2.3 Measurement of length
Measurement of Length
You are already familiar with some direct methods for the measurement of length. For example, a metre scale is used for lengths from \(10^{-3} \mathrm{~m}\) to \(10^{2}\) m. A vernier callipers is used for lengths to an accuracy of \(10^{-4} \mathrm{~m}\). A screw gauge and a spherometer can be used to measure lengths as less as to \(10^{-5} \mathrm{~m}\). To measure lengths beyond these ranges, we make use of some special indirect methods.
Large distances such as the distance of a planet or a star from the earth cannot be measured directly with a metre scale. An important method in such cases is the parallax method.

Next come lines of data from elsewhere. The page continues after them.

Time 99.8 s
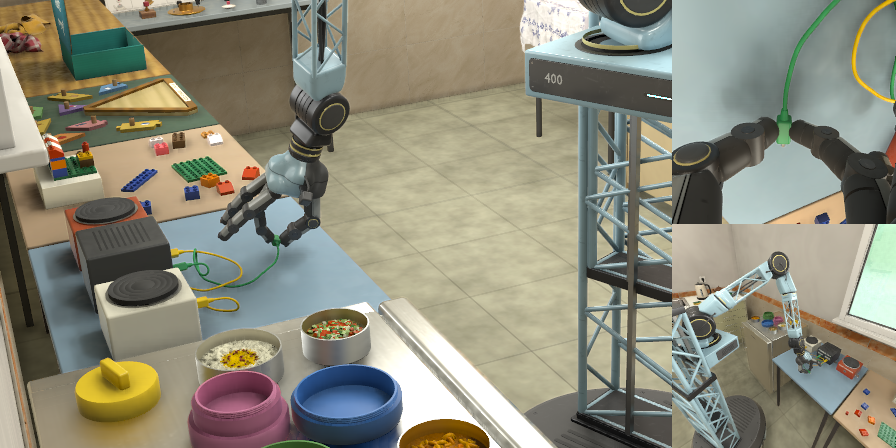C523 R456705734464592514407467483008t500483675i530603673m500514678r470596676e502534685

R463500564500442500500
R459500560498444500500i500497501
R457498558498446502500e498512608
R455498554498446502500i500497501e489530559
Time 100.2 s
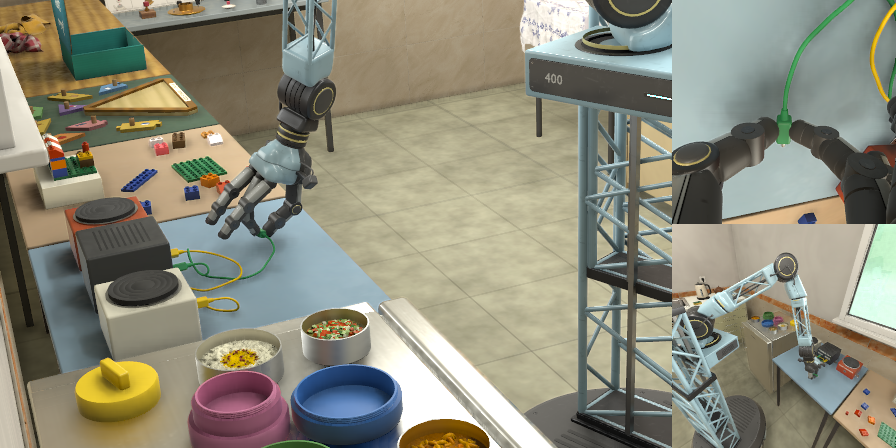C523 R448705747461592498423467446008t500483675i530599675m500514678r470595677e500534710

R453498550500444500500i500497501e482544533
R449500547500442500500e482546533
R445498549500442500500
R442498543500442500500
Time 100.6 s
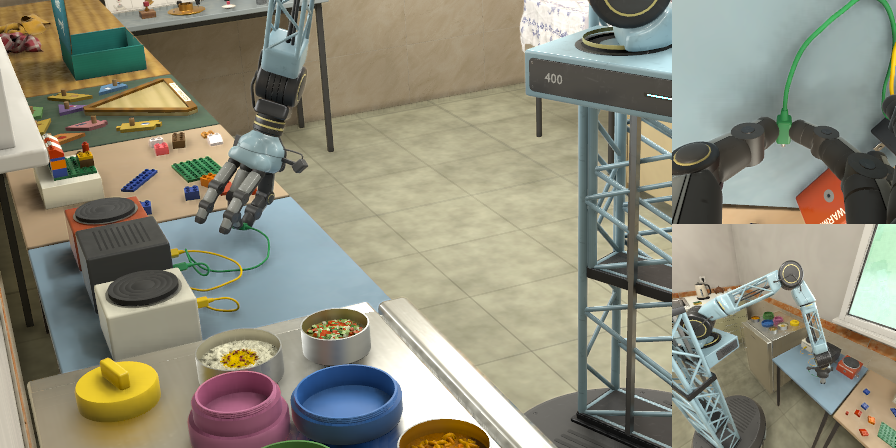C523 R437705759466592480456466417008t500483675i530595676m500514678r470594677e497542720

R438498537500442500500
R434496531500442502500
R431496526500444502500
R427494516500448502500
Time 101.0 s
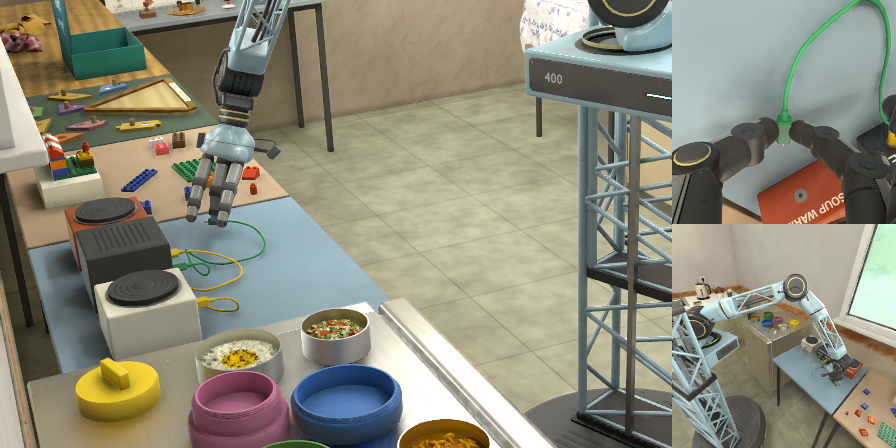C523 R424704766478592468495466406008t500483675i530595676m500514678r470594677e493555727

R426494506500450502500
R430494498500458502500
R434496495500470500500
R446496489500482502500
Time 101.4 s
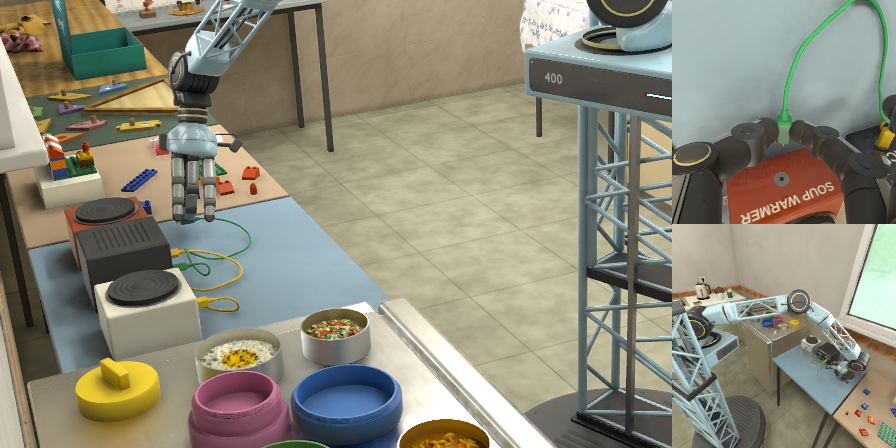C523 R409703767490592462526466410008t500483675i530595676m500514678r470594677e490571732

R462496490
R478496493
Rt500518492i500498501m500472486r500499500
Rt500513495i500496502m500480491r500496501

To measure the distance \(D\) of a faraway planet \(S\) by the parallax method, we observe it from two different positions (observatories) A and \(\mathrm{B}\) on the Earth, separated by distance \(\mathrm{AB}=b\) at the same time as shown in Fig. 2.2. We measure the angle between the two directions along which the planet is viewed at these two points. The \(\angle\) ASB in Fig. 2.2 represented by the symbol \(\theta\) is called the parallax angle or parallactic angle.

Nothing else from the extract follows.